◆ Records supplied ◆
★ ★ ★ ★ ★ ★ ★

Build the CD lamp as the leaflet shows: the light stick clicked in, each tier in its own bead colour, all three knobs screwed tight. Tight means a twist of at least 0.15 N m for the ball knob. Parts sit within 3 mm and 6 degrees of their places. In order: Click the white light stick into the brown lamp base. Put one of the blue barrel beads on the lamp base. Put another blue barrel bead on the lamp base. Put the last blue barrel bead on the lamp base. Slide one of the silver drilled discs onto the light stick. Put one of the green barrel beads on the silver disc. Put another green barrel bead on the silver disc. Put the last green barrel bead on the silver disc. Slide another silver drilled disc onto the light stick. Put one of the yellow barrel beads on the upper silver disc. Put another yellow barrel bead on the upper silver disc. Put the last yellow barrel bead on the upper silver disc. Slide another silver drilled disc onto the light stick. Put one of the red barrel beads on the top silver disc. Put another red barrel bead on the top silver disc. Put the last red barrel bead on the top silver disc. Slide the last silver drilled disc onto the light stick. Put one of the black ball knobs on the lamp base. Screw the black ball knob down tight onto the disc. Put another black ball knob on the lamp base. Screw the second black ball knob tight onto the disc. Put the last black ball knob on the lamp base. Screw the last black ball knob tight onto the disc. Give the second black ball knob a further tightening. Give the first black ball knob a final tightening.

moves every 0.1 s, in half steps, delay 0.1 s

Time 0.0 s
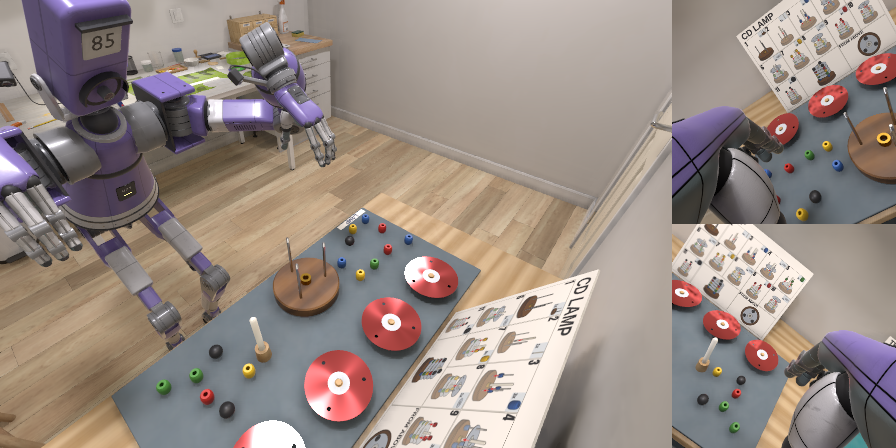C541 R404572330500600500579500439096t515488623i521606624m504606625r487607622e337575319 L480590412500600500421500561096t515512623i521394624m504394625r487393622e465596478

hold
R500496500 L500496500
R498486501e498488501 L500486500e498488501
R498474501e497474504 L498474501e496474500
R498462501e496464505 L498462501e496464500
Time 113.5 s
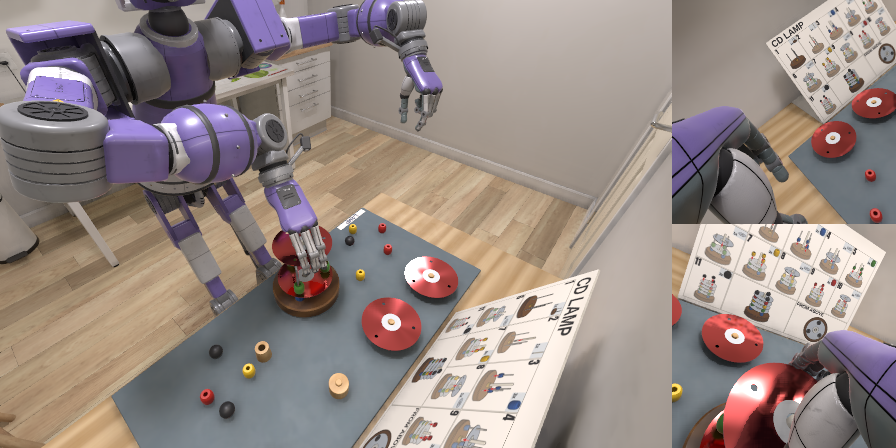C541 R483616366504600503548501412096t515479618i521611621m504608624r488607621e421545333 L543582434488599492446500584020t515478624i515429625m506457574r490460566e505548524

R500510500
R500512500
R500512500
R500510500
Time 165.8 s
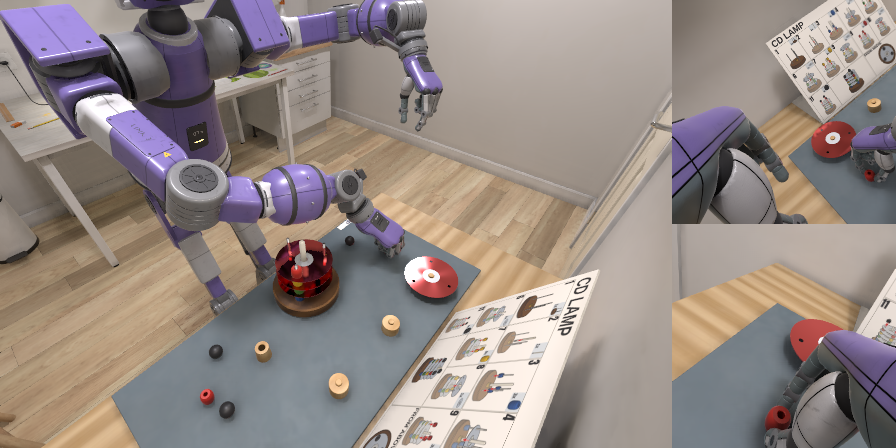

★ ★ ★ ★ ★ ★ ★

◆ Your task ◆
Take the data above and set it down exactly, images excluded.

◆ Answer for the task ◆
Build the CD lamp as the leaflet shows: the light stick clicked in, each tier in its own bead colour, all three knobs screwed tight. Tight means a twist of at least 0.15 N m for the ball knob. Parts sit within 3 mm and 6 degrees of their places. In order: Click the white light stick into the brown lamp base. Put one of the blue barrel beads on the lamp base. Put another blue barrel bead on the lamp base. Put the last blue barrel bead on the lamp base. Slide one of the silver drilled discs onto the light stick. Put one of the green barrel beads on the silver disc. Put another green barrel bead on the silver disc. Put the last green barrel bead on the silver disc. Slide another silver drilled disc onto the light stick. Put one of the yellow barrel beads on the upper silver disc. Put another yellow barrel bead on the upper silver disc. Put the last yellow barrel bead on the upper silver disc. Slide another silver drilled disc onto the light stick. Put one of the red barrel beads on the top silver disc. Put another red barrel bead on the top silver disc. Put the last red barrel bead on the top silver disc. Slide the last silver drilled disc onto the light stick. Put one of the black ball knobs on the lamp base. Screw the black ball knob down tight onto the disc. Put another black ball knob on the lamp base. Screw the second black ball knob tight onto the disc. Put the last black ball knob on the lamp base. Screw the last black ball knob tight onto the disc. Give the second black ball knob a further tightening. Give the first black ball knob a final tightening.

moves every 0.1 s, in half steps, delay 0.1 s

Time 0.0 s
C541 R404572330500600500579500439096t515488623i521606624m504606625r487607622e337575319 L480590412500600500421500561096t515512623i521394624m504394625r487393622e465596478

hold
R500496500 L500496500
R498486501e498488501 L500486500e498488501
R498474501e497474504 L498474501e496474500
R498462501e496464505 L498462501e496464500
Time 113.5 s
C541 R483616366504600503548501412096t515479618i521611621m504608624r488607621e421545333 L543582434488599492446500584020t515478624i515429625m506457574r490460566e505548524

R500510500
R500512500
R500512500
R500510500
Time 165.8 s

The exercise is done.